Tetapi masih ada secercah harapan untuk bisa membebaskan Baiq Nuril, yaitu minta Amnesti kepada presiden Jokowi.Dan presiden sudah menyetujuinya dan proses adminitrasi selanjutnya di DPR. Karena Amnesti yang diberikan oleh presiden harus mendapat persetujuan dari DPR.

Kalau DPR menolak, maka kandaslah harapan bebas Baiq Nuril. Karena DPR adalah wilayah politik. Akan tetapi, Amnesti dari presiden akan disetujui oleh DPR, karena hubungan presiden dan DPR lagi mesra. Lain cerita kalau hubungan dua lembaga tersebut sedang panas atau tidak akur.

Seperti kita ketahui, presiden mempunyai hak atau kewenangan untuk memberikan keringanan atau pembebasan dari hukuman, bahkan bisa menghentikan proses hukum.

Hak dan kewenangan presiden yaitu Amnesti, Grasi, Abolisi dan Rehabilitasi.

Seperti penjelasan Pakar Hukum Mahfud MD, Grasi-diberikan kepada narapida yang sudah mendapat  vonis hukum tetap, minamal hukuman dua tahun dan mengakui kesalahannya. Sedangkan, Amnesti-diberikan sebelum proses hukum berjalan di pengadilan dan belum mendapat vonis hukuman. Abolisi-menghentikan proses hukum.

Nah, ini jadi menarik dikaitkan dengan kasus Baiq Nuril.

Baiq Nuril mengajukan Amnesti kepada presiden dan persetujuan DPR. Kalau secara teori hukum, langkah hukum Baiq Nuril dengan meminta Amnesti kepada presiden-sebenarnya menyalahi adminitrasi atau mal-adminitrasi.

Kenapa bisa begitu? Karena Baik Nuril sudah pada vonis hukum tetap atau Incraht yang sifat final dan mengikat. Sedangkan, Amesti bisa diberikan sebelum proses hukum dipengadilan atau vonis hukuman dijatuhkan.

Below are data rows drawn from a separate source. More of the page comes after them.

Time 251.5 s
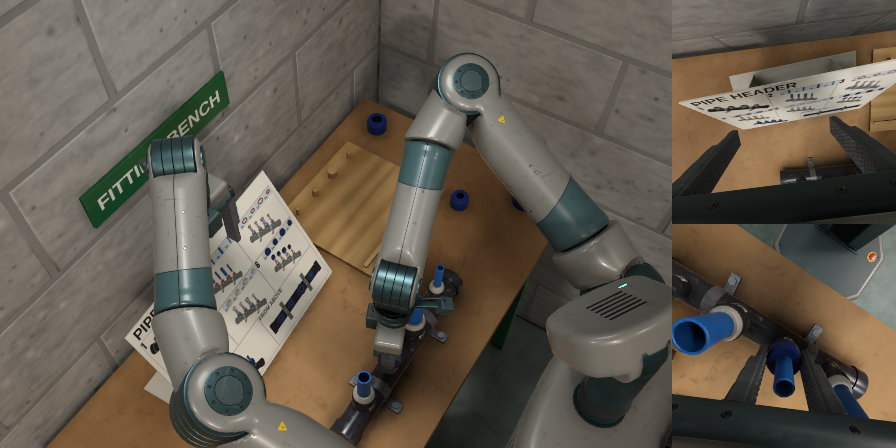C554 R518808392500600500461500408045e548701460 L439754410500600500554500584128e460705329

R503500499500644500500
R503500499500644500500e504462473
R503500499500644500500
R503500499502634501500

Akan tetapi, menurut Pakar Hukum Mahfud MD Amnesti merupakan upaya hukum yang memungkinkan. Artinya sekalipun secara teori hukum tidak dibenarkan tetapi yang paling memungkinkan.

Nabrak-nabrak dikit gak apalah.

Sebenarnya, kalau waktu itu Jaksa Penuntut Umum tidak melakukan banding atau kasasi, kasus ini tidak akan sampai seperti ini. Yang membuat pusing presiden dan membuat posisi presiden terjepit karena desakan publik atau masyarakat.

Kasus Baiq Nuril ini harus menjadi pelajaran. Dan supaya tidak ada Baiq Nuril berikutnya. Harusnya, setiap laporan masuk kepada kepolisian, bisa dipilah dan dipilih,mana yang bisa dinaikkan ke proses hukum selanjutnya dan mana kasus atau laporan yang bisa didamaikan atau tidak dilanjutkan proses hukumnya.

Kalau tidak-maka kasus seperti Baiq Nuril akan selalu tetap ada.